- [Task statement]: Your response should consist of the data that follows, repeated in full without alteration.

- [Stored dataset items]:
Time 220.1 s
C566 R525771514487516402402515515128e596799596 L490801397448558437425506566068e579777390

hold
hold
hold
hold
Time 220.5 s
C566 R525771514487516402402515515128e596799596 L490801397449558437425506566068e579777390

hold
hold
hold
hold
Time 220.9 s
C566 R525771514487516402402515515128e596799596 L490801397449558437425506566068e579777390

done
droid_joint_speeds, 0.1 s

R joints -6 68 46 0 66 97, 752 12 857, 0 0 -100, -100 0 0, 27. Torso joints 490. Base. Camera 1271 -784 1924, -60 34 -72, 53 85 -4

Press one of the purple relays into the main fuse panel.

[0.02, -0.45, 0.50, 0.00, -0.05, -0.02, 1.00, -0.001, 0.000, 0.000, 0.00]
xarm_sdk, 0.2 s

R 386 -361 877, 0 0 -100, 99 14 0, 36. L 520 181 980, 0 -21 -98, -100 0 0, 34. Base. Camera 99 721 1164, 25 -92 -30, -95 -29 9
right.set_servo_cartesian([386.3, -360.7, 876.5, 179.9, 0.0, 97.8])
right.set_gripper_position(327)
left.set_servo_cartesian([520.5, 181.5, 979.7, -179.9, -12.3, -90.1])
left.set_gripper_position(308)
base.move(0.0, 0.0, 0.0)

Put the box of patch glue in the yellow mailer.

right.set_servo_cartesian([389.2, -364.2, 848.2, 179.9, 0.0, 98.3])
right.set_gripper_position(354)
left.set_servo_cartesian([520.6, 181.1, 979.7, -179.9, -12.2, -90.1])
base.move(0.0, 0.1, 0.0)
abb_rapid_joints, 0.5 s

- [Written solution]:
Time 220.1 s
C566 R525771514487516402402515515128e596799596 L490801397448558437425506566068e579777390

hold
hold
hold
hold
Time 220.5 s
C566 R525771514487516402402515515128e596799596 L490801397449558437425506566068e579777390

hold
hold
hold
hold
Time 220.9 s
C566 R525771514487516402402515515128e596799596 L490801397449558437425506566068e579777390

done
droid_joint_speeds, 0.1 s

R joints -6 68 46 0 66 97, 752 12 857, 0 0 -100, -100 0 0, 27. Torso joints 490. Base. Camera 1271 -784 1924, -60 34 -72, 53 85 -4

Press one of the purple relays into the main fuse panel.

[0.02, -0.45, 0.50, 0.00, -0.05, -0.02, 1.00, -0.001, 0.000, 0.000, 0.00]
xarm_sdk, 0.2 s

R 386 -361 877, 0 0 -100, 99 14 0, 36. L 520 181 980, 0 -21 -98, -100 0 0, 34. Base. Camera 99 721 1164, 25 -92 -30, -95 -29 9
right.set_servo_cartesian([386.3, -360.7, 876.5, 179.9, 0.0, 97.8])
right.set_gripper_position(327)
left.set_servo_cartesian([520.5, 181.5, 979.7, -179.9, -12.3, -90.1])
left.set_gripper_position(308)
base.move(0.0, 0.0, 0.0)

Put the box of patch glue in the yellow mailer.

right.set_servo_cartesian([389.2, -364.2, 848.2, 179.9, 0.0, 98.3])
right.set_gripper_position(354)
left.set_servo_cartesian([520.6, 181.1, 979.7, -179.9, -12.2, -90.1])
base.move(0.0, 0.1, 0.0)
abb_rapid_joints, 0.5 s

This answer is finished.